А чего не выпить (помню, лет десять назад катались с ним по российской глуши с забытыми мной уже партийными целями, потом бухали, на травке, зажёвывая не очень хорошую водку такой же колбасой, старик Эд — тогда ещё совсем не старик — похвалился: «Захар, я никогда в жизни не отказывался от алкоголя!»; тогда я не оценил этого: я тоже никогда не отказывался, а пил каждый день, — но мне было тридцать, а ему за шестьдесят; теперь мне было за сорок, а ему за семьдесят, — и я уже видеть не мог алкоголь, и пил по инерции, словно давно уже утонул, и меня тянуло куда-то по течению).
Мы час, может, полтора обменивались мнениями, ни в чём не сошлись: старик Эд был категорически против любых контактов с властью; я думаю, что именно моих контактов: предполагаю, что если б его позвал император — он пошёл бы, конечно; из любопытства, отчасти из тщеславия (никогда бы в этом не признался — но написал бы потом, что смотрел на этого бледного, моложавого, недостаточно радикального для такой страны, как Россия, человека, — с позиций вечности; или что-то такое).
Расстались, едва не поругавшись, — пару раз он был близок к тому, чтоб меня выставить: «Зачем вы со мной спорите? — искренне удивлялся он. — Если вы этого не понимаете, то я вообще не знаю, о чём с вами разговаривать!»
Я смеялся, заходил с другой стороны, он недовольно слушал, потом вороний зрачок вздрагивал, старик Эд начинал отвечать, — перезапускали разговор по новой, но приезжали в тот же тупик.
Говорить с ним было — сущее удовольствие.
Никаких советов он мне не дал.
Из нашего часового общения я запомнил только одну фразу: старик Эд жёстко сетовал, что власть не легализовала нацболов, поставивших сотни бойцов на Донбасс, — я отвечал, пожимая плечами: «А зачем им? Никакой необходимости для них в этом нет. Лишние проблемы», — он ответил: «На их месте я вёл бы себя точно так же, — помолчал и добавил: — Но я не на их месте».
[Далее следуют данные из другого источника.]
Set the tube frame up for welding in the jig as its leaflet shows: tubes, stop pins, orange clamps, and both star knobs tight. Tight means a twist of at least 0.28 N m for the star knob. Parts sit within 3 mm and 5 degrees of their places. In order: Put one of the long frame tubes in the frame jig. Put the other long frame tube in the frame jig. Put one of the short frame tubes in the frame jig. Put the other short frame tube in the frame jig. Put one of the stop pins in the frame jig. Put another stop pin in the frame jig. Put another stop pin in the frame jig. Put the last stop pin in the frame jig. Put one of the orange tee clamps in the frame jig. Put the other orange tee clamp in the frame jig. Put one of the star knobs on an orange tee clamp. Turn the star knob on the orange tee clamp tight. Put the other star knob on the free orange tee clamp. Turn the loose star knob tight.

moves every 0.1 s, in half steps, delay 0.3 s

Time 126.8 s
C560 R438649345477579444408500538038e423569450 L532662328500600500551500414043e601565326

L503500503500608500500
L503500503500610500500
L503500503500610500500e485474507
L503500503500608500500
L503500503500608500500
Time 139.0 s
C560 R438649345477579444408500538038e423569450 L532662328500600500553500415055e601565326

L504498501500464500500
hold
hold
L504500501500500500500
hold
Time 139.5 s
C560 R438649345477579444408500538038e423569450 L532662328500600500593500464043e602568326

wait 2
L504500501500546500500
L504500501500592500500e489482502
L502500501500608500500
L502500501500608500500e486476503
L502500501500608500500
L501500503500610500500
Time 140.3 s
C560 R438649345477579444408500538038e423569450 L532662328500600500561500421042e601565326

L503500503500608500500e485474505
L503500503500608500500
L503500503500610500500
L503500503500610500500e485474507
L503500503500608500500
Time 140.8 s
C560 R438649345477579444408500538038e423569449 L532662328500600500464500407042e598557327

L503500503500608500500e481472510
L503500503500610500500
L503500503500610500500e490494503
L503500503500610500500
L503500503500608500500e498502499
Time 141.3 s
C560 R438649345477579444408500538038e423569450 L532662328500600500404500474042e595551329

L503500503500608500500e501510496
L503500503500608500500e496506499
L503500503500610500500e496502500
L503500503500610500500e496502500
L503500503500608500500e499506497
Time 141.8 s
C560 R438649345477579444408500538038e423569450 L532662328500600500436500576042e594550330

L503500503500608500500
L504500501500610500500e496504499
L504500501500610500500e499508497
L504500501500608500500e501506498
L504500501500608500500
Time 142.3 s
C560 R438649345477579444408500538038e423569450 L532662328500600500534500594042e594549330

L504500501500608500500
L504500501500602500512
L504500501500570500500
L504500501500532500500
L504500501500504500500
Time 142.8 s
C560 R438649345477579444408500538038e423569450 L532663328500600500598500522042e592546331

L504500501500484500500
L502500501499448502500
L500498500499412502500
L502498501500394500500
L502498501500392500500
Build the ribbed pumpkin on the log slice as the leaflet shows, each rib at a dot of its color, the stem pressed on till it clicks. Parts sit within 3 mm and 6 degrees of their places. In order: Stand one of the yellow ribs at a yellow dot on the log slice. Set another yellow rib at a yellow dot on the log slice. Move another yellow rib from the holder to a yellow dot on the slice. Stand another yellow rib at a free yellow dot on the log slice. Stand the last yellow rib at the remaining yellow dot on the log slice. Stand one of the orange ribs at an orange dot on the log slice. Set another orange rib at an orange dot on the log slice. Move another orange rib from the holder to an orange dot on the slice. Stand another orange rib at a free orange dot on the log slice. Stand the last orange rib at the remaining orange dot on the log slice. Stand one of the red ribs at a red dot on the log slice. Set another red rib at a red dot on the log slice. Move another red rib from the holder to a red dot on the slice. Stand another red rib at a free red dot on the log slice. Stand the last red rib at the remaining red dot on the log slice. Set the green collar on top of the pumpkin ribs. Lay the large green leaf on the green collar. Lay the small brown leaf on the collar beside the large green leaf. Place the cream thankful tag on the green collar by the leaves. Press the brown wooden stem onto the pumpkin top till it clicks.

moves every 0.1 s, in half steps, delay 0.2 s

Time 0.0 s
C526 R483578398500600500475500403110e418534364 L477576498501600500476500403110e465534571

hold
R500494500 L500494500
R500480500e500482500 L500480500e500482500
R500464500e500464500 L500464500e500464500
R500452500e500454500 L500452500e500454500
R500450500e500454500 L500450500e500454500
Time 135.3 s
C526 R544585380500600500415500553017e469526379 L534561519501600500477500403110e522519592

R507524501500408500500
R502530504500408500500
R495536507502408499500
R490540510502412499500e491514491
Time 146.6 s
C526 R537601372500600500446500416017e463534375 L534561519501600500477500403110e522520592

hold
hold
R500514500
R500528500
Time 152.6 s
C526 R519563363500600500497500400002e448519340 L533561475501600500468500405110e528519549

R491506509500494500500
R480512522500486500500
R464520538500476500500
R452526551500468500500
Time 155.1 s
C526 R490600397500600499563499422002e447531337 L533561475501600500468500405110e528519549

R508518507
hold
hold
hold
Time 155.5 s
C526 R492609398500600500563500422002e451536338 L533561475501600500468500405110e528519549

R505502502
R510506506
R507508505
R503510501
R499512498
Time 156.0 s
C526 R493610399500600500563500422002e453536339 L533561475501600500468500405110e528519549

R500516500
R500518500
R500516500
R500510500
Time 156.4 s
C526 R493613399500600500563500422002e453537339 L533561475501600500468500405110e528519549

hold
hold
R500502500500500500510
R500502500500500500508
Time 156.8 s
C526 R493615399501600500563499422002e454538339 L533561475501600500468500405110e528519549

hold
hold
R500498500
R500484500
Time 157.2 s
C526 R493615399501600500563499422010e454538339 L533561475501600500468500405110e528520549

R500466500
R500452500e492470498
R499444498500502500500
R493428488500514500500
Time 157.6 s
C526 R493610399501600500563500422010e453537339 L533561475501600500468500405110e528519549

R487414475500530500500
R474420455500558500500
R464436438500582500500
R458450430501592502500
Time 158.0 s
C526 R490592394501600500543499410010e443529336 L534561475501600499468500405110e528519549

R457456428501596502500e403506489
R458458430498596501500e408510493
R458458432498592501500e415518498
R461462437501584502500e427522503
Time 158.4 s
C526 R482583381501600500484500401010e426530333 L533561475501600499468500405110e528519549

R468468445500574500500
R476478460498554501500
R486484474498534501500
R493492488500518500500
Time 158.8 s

Ещё он отлично рассказывал, когда я курил на балконе, про деревья во дворе, про птиц, которые прилетают на эти деревья, про цветы, которые он поливает и растит, — я же говорю: русский писатель, блистательный русский писатель.
Старик Эд считал, что все они — скучные неповоротливые сундуки с рукописями; но, кажется, я получше него знал биографии русских писателей: он был из этой великолепной породы. Я могу собрать старика Эда из трёх-четырёх русских классиков первого, второго, третьего ряда, но не буду сейчас; потом, растяну удовольствие.
Через полтора часа я уходил мимо этих деревьев, откуда-то зная, что мы никогда больше не увидимся, и не оглядываясь. Рассеянно, лениво думал: «Император уйдёт, явится другой, третий. Но ничего уже не сделает нас (старика Эда, меня, Томича, нацболов) больше… Не принесёт нам счастья. Не вознесёт наверх. Впрочем, это всегда было понятно, но не помешало нам опередить время на пару десятилетий — не помешало, в первую очередь, ему, старику Эду. Мы насытили воздух заразой взрывоопасных идей — его, старика Эда, идей, — и они оживали теперь. Но сами мы были слишком непосредственны, чтоб угодить в эту игру. Эта игра — для упырей. Для упырей и людоедов. А он — не упырь, не людоед; он русский аристократ, когда-то сочинитель историй, теперь — едкий комментатор новостей; уже сидит, наверное, газету листает, смотрит, что там случилось в мире, которым он мог бы так блистательно управлять. Ну, как ему кажется: блистательно».